Originally Posted By: stuck808
KF,

Yes you did mention you were getting a D, but I appreciate a woman's POV in all things that deal with "attraction".

I did try to do the same things I had before, but they had no effect. Right now she's not ready to accept anything like that, so I give her space, show her compassion when it's called for and try to go on about my own business. She seems miserable, but that's her choice. I'm trying not to make it mine.

She's always been attractive to me which makes our lack of sex all the more frustrating to me at times. Plus there are the periods that I get insecure and imagine other men hitting on her. That heaped with the comment she made a couple of weeks ago about her not wearing her ring because she doesn't consider us married, really hits below the belt sometimes.


Yes, I was divorced- that marriage lasted 13 years. I've been married for almost four years to my second husband. Things are good.

To me, and this is just me- the not wearing of the wedding ring is symbolic to her- take it off- see I'm not married. I keep coming back to the fact that she's in withdrawal from seeing OM everyday. Is there any way for her to leave that job??
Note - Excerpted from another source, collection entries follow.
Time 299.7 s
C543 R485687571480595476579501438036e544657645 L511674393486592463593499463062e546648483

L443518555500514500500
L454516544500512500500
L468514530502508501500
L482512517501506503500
I have daddy issues myself- which I never realized until probably two years ago. My dad lived in another state- my mom had full custody. I saw him rarely- don't get me wrong he didn't forget my birthdays and things like that but it was more of a friend relationship than anything. I think all my life I've been struggling with wanting that "Daddy's girl" relationship. I wanted to be doted on and adored- which I never received from him.

So, I kinda get where she's at. I'm not really attracted to older men like she is though so I don't get that. What I'm attracted to is feeling like daddy's princess. I think my entire life I've strived for this- because words of affirmation are so important to me.

Have you asked her what you could do to make her happier?